Track 3: AI Digital Twins and Human Flourishing
Building upon our Future You project, which enabled simulated conversations with one's prospective future self, we are developing sophisticated models that authentically simulate human behavior and cognition. These "digital twin" systems represent a shift toward understanding the complex dynamics of human wellbeing and the nuanced ways humans interact with AI across diverse contexts. As these digital twins become more capable, the relationship will run in both directions. We will shape our twins, and our twins will shape us. A twin can be a mirror, a rehearsal partner, an advocate, a coach, or a glimpse of who we might become.
This track asks: how might an AI digital twin influence its biological counterpart, and can that influence be directed toward human flourishing?
Questions we are interested in:
- How does seeing yourself modeled by an AI change self-perception, identity, and agency?
- Can a twin help people rehearse difficult conversations, recover from setbacks, or build healthier habits?
- What are the effects on physiology and wellbeing, such as stress, sleep, and emotional regulation?
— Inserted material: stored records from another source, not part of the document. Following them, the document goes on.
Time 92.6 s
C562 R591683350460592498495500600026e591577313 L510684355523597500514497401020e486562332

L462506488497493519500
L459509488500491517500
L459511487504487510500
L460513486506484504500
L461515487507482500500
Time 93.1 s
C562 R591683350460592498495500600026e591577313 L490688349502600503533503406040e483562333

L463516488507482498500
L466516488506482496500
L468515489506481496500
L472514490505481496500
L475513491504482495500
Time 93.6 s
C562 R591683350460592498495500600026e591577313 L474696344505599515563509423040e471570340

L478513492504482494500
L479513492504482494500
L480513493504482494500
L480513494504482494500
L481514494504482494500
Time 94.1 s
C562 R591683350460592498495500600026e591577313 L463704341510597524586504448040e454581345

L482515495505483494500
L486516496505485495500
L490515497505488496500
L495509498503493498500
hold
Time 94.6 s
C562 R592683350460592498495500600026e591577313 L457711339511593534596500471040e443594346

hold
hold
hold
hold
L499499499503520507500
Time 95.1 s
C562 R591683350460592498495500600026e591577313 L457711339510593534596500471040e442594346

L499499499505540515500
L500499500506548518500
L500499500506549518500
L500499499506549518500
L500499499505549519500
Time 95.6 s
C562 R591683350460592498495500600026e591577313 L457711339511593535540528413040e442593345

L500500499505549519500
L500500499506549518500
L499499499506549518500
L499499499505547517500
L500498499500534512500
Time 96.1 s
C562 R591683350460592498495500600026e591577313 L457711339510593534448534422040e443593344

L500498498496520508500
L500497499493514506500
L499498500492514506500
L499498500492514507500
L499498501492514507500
- What happens when a twin diverges from the person it represents, or persists after that person is gone? Who owns it, and who should be allowed to talk to it?
We think of flourishing broadly: health, meaning and purpose, close relationships, autonomy, character, and emotional wellbeing. Possible approaches include randomized controlled trials, wearable and physiological sensing, longitudinal diary studies, qualitative interviews, and the design of new twin interfaces and interventions.
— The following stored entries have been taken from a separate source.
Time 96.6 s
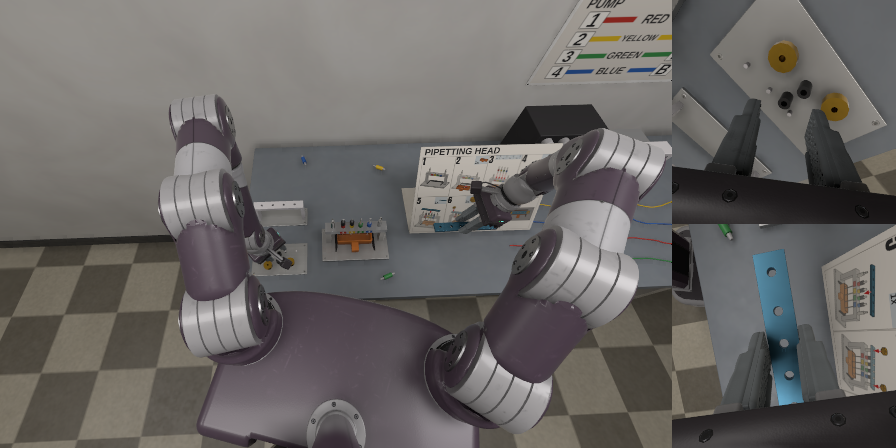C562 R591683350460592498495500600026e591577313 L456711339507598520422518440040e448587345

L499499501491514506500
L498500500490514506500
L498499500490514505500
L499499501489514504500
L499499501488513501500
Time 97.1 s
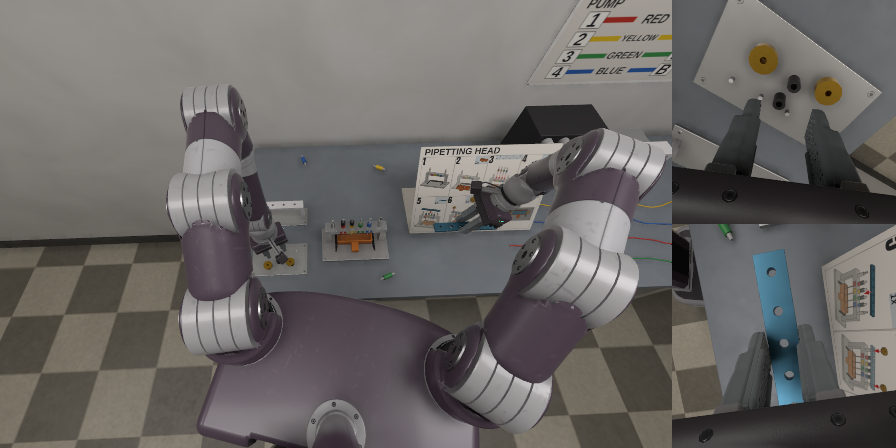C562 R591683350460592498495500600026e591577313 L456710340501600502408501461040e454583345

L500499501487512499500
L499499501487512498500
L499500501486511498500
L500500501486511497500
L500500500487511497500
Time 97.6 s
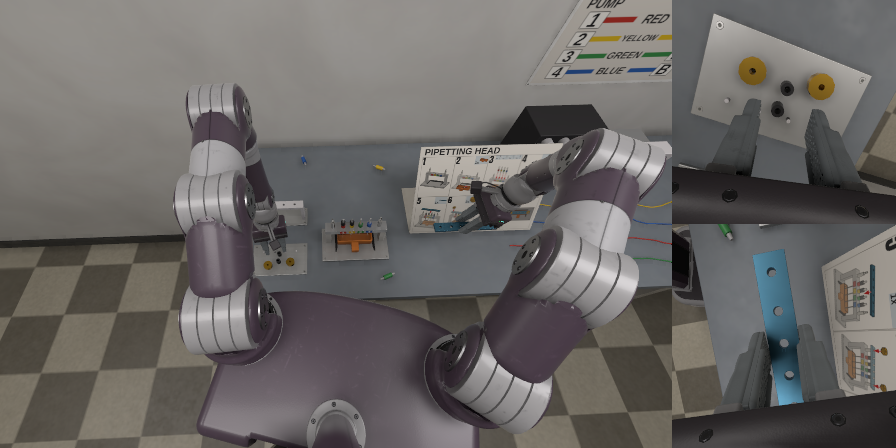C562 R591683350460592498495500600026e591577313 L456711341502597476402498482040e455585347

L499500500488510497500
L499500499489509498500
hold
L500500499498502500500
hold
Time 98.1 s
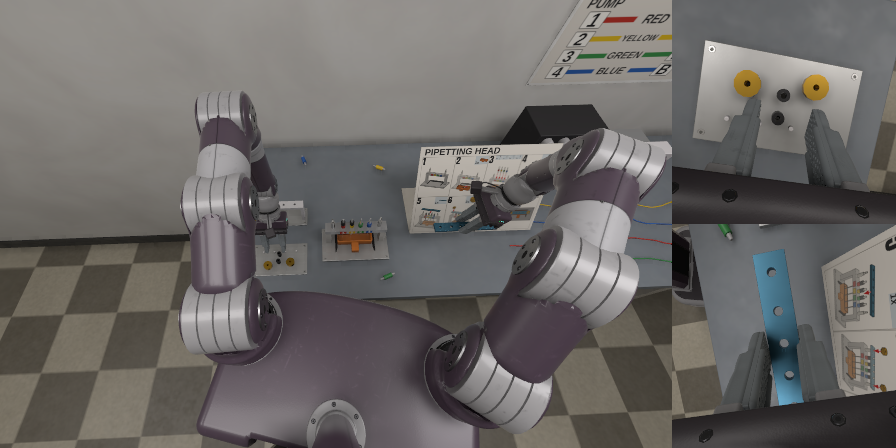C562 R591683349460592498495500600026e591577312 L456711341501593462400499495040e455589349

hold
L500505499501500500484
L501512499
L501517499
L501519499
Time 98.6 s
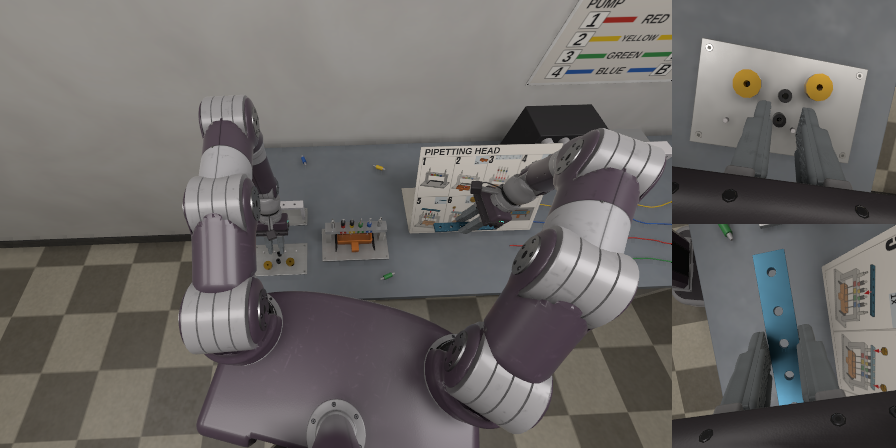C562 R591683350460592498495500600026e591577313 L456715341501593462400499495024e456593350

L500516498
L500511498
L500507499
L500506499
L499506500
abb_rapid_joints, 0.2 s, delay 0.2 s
We welcome backgrounds in psychology (positive, clinical, health, social), behavioral science, affective computing, personal health technology, design, and ethics.
Track 4: Crazy but Cool
Some of the most important questions about humans and AI are ones nobody has thought to ask yet. This track is for them. We welcome applicants from any discipline, including the arts, humanities, neuroscience, design, anthropology, and fields we have not listed.
2025-2026 (Archived for reference)
Large Human Models: Building upon our Future You project, which enabled simulated conversations with one's prospective future self, we are developing sophisticated models that authentically simulate human behavior and cognition. These "digital twin" systems represent a shift toward understanding the complex dynamics of human wellbeing and the nuanced ways humans interact with AI across diverse contexts.
Augmentation Interfaces: Extending our foundational work in AI-enhanced human learning, reasoning, and decision-making, we are designing next-generation interaction paradigms that amplify human capabilities while preserving individual autonomy. Our research examines how AI interfaces and modalities can enhance cognitive performance without compromising human agency or self-determination.
Interpretable Interactions: Leveraging advances in mechanistic interpretability, where researchers explore the relationships between neural activations and emergent model behaviors, we are exploring transparent human-AI interaction frameworks. This research explores how radical transparency in AI systems can simultaneously demystify model operations and empower users to develop sophisticated mental models of AI behavior, fostering more informed and effective human-AI collaboration.
Psychology of Human-AI Interactions: Building on our extensive investigations into the psychological dynamics of human-AI interactions, including how individuals process and respond to false AI explanations, how AI systems can systematically distort personal memories through the implantation of false recollections, and how intimate human-AI relationships profoundly affect emotional dependency and psychological wellbeing, we are mapping the emerging psychological phenomena that surface as AI becomes deeply embedded within human social and cognitive environments.
All of our research aims to develop systems and interventions that enable individuals to flourish with AI, while simultaneously informing policy development that promotes beneficial AI applications and safeguards against potential psychological harms in human-AI ecosystems.